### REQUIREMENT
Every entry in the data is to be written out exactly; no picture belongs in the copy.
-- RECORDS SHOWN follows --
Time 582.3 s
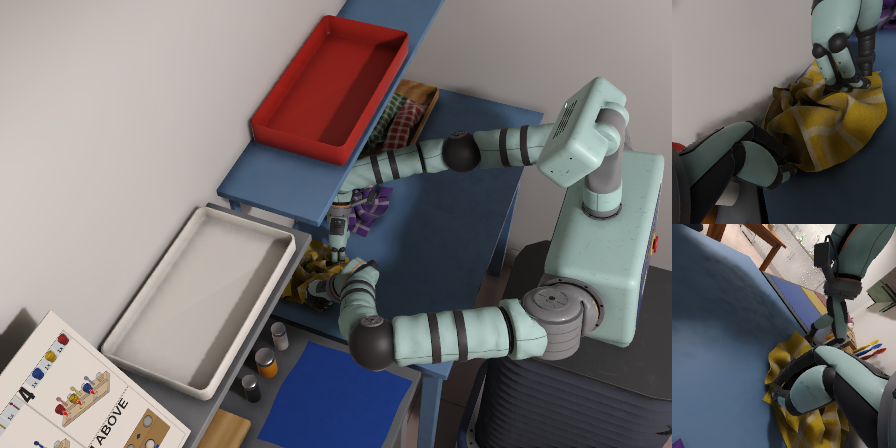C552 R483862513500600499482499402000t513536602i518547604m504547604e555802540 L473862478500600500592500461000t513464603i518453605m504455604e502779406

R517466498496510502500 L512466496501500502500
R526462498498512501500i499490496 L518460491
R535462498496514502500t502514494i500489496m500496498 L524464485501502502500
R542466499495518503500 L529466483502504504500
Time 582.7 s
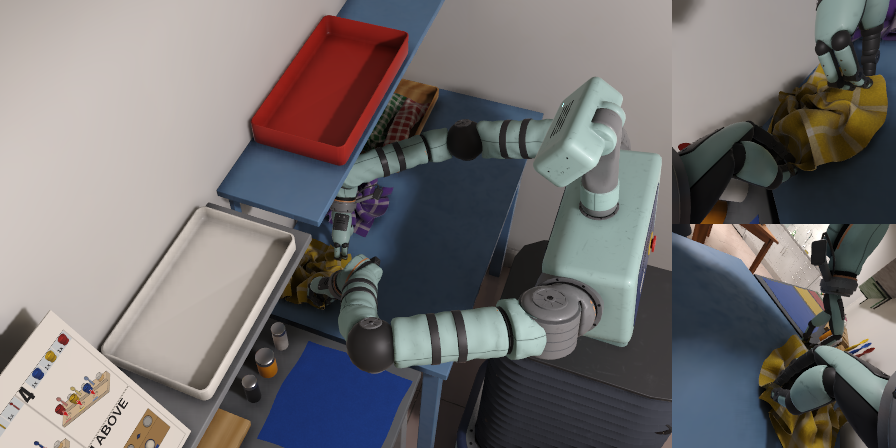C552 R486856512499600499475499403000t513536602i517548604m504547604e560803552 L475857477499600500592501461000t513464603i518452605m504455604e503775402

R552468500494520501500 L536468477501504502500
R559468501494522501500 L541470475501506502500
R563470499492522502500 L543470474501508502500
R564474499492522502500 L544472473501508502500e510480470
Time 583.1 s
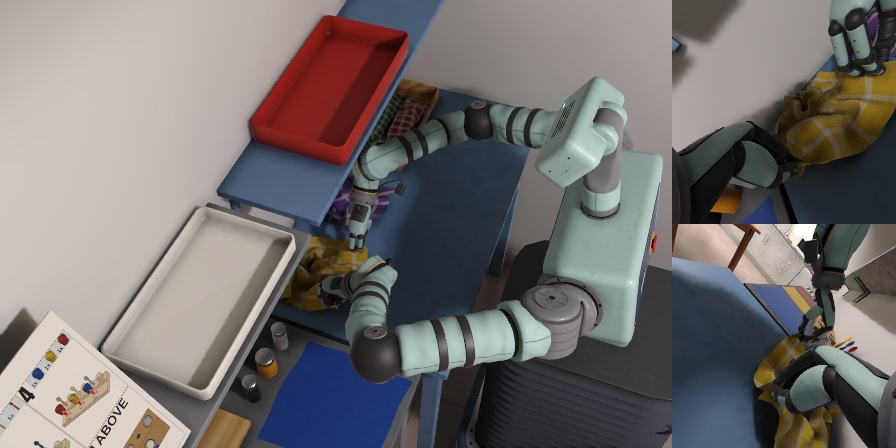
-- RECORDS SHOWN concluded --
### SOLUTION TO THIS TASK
Time 582.3 s
C552 R483862513500600499482499402000t513536602i518547604m504547604e555802540 L473862478500600500592500461000t513464603i518453605m504455604e502779406

R517466498496510502500 L512466496501500502500
R526462498498512501500i499490496 L518460491
R535462498496514502500t502514494i500489496m500496498 L524464485501502502500
R542466499495518503500 L529466483502504504500
Time 582.7 s
C552 R486856512499600499475499403000t513536602i517548604m504547604e560803552 L475857477499600500592501461000t513464603i518452605m504455604e503775402

R552468500494520501500 L536468477501504502500
R559468501494522501500 L541470475501506502500
R563470499492522502500 L543470474501508502500
R564474499492522502500 L544472473501508502500e510480470
Time 583.1 s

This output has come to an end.